|A Million Points of Light
Author: Thundra PM
You made me a promise that you couldn't keep. You left me - you told me you loved me, and you left. There's no more room for you back in my life - I don't want you, I don't need you.Rated: Fiction T - English - Family/Friendship - Chapters: 4 - Words: 13,029 - Reviews: 1 - Favs: 1 - Follows: 1 - Updated: 10-19-08 - Published: 10-09-08 - id: 2581847
|A+ A- Full 3/4 1/2 Expand Tighten|
The next few weeks passed by seamlessly. The night after the bonfire everyone had gathered at my house, and it had been such a huge success that every other weekend we all had movie night, same place, same time. It was one of the greatest things about the week; one of the best parts was that we never watched sappy romances. Course, there was always some romance, but I just left the room for the scenes that would ruin me.
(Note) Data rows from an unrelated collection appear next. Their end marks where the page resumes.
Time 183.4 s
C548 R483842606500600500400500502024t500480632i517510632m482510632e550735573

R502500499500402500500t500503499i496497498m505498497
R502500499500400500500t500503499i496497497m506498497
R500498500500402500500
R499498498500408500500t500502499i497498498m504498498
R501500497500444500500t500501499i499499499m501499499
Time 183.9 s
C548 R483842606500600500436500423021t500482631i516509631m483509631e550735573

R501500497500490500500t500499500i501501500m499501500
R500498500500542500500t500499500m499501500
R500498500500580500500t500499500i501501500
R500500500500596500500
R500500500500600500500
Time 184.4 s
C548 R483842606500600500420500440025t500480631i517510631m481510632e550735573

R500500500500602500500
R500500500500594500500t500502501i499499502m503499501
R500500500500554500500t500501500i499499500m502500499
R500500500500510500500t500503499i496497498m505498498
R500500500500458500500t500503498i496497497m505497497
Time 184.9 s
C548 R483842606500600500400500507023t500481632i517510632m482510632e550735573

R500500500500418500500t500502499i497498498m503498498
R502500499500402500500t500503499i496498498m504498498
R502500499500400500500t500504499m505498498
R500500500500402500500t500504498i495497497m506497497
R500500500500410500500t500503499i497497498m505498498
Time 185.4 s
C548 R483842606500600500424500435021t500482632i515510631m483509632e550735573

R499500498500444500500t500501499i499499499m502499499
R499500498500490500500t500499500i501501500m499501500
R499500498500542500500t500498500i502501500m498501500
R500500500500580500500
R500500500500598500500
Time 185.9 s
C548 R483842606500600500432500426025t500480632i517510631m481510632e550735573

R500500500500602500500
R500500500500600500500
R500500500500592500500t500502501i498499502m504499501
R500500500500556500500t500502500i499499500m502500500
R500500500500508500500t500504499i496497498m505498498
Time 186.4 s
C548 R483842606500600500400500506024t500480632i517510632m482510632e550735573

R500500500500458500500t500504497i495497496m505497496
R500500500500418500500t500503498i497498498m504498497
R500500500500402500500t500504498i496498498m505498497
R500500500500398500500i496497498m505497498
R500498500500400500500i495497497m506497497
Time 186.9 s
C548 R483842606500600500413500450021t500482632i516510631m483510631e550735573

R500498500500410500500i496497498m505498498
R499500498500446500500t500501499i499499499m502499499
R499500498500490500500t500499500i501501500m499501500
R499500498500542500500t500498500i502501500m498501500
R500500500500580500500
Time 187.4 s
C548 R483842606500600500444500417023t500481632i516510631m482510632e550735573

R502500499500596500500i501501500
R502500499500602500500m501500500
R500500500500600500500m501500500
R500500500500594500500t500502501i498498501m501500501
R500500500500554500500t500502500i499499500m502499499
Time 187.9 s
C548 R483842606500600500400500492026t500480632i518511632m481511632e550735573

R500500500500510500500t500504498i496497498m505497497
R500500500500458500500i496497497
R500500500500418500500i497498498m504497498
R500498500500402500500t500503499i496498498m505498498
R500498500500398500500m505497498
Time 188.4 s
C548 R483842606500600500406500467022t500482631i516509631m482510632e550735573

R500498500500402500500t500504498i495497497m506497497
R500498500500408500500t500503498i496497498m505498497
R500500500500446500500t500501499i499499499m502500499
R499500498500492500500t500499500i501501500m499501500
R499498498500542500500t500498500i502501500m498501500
I'd begun to open up to my friends. I wasn't quite to the point of trusting them completely, but I was getting there. I realized after almost no time that Liela and Wes were great people, and they'd only showed up late on that first night, and since then they'd either been on time or early.
I still couldn't believe I had friends. It was an amazing thought that I could actually have one, and now I had four amazing ones…it was impossibly and terrifyingly wonderful all at the same time. I had begun to trust them, and though my subconscious didn't want that to happen, it was anyway, and I couldn't turn back now.
Everything was wonderful…until everything just went wrong.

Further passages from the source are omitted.